Reliability: Uses permissioned tools, vault-based secrets, build/lint/smoke gates, deployment checks, and explicit blocker reporting.
Tradeoffs: Private by design: host access, credentials, logs, and customer/business data cannot be public proof artifacts.
Impact: Reusable internal AI operations platform for building, debugging, deploying, and auditing software/business systems faster.
Evidence: Architecture notes + this case study + repeated deploy/build validation logs.
WhatsApp Business Agent
CRM and follow-up automation architecture for inbound business conversations.
Timeline: Built as CRM and follow-up automation inside a broader business operations stack.
Team: Solo builder/operator.
Stack: Next.js, Supabase, webhooks, WhatsApp architecture, Vercel, TypeScript
Problem: Manual WhatsApp follow-up creates missed leads, weak context, and repeated operator work. The system needed structured capture, classification, logging, and follow-up scheduling.
What I built:
- Implemented inbound classification, contact/profile upsert, conversation logging, message logging, and follow-up scheduling.
- Built webhook routes, inbox UI, simulated outbound fallback, cache fixes, local build checks, smoke tests, and production endpoint validation.
- Kept private contact data, conversations, credentials, and business logs out of public proof surfaces.
Architecture: Inbound WhatsApp/webhook event -> classification -> Supabase contact/profile upsert -> conversation/message log -> follow-up schedule -> inbox UI.
Reliability: Local build checks, smoke tests, endpoint validation, no-store cache headers, and private-data boundaries.
Tradeoffs: Public case study describes architecture and scope without exposing real customers, phone numbers, private messages, or credentials.
Impact: Turns repeated WhatsApp follow-up into a trackable CRM workflow with clearer ownership, history, and next actions.

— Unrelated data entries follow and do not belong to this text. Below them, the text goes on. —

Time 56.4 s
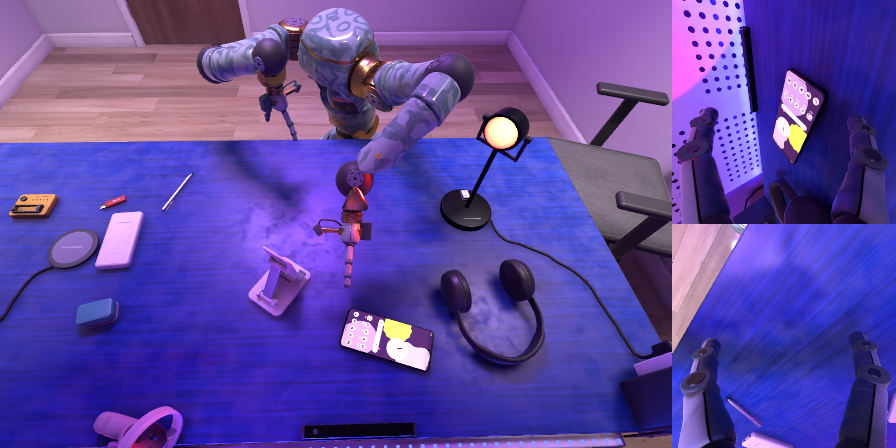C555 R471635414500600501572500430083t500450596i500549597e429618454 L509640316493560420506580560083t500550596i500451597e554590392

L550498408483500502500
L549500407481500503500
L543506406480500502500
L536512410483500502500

Evidence: Scoped case-study details + deployment/process validation notes.
nutricionista.ai
AI-enabled SaaS platform for nutrition professionals and patients.

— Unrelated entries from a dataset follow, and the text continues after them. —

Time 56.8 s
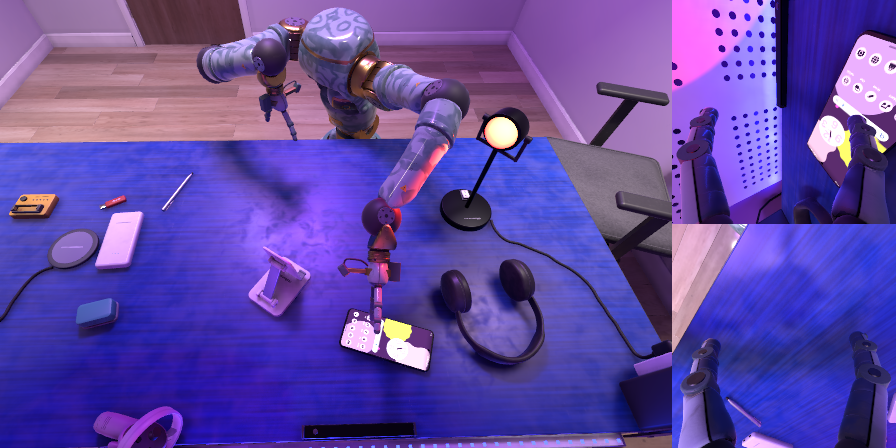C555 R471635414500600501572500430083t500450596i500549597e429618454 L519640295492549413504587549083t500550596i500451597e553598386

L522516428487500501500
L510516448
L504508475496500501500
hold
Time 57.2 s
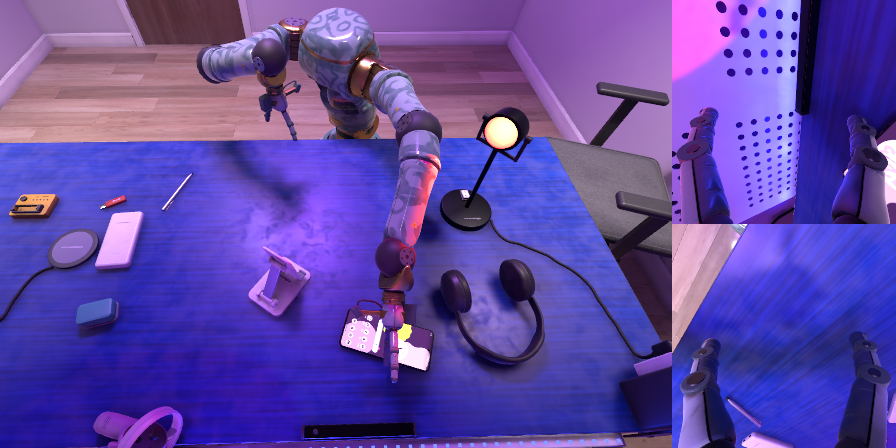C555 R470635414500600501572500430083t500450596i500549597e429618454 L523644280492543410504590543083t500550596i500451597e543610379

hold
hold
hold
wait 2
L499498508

Timeline: Multi-phase SaaS build with public surface and private role-based workflows.
Team: Founder-led / solo full-stack implementation.
Stack: Next.js, React, TypeScript, Supabase, Postgres, Vercel, Stripe architecture, shadcn/ui
Problem: Nutrition professionals need patient management, CRM, AI productivity, billing architecture, onboarding, and patient portal workflows in one system.
What I built:
- Built admin dashboard, CRM, leads, patient workflows, appointments, resources, onboarding, integrations, and role-based surfaces.
- Built patient portal PWA and SEO directory for nutritionist discovery.
- Added AI feature foundations for meal planning, recipes, lab interpretation, growth, and progress analysis.
- Implemented Supabase data layer and Vercel deployment workflows.
- Shipped 35+ routes and 80+ components across admin, CRM, leads, patients, appointments, team roles, onboarding, resources, integrations, and patient portal surfaces.
Architecture: Next.js app -> Supabase/Postgres -> role-based surfaces -> Vercel deployment -> public marketing/SEO surface.
Reliability: Private health/patient workflows are not public; public surface is live. Claims are limited to route/component scope instead of unverified user/revenue metrics.
Tradeoffs: Public proof avoids exposing health data, admin workflows, billing internals, or private AI workflows.
Impact: Large SaaS surface with 35+ routes, 80+ components, multiple role-based workflows, patient portal, admin tooling, and AI feature foundations.
Evidence: Live public surface + screenshot evidence page + scoped case-study details.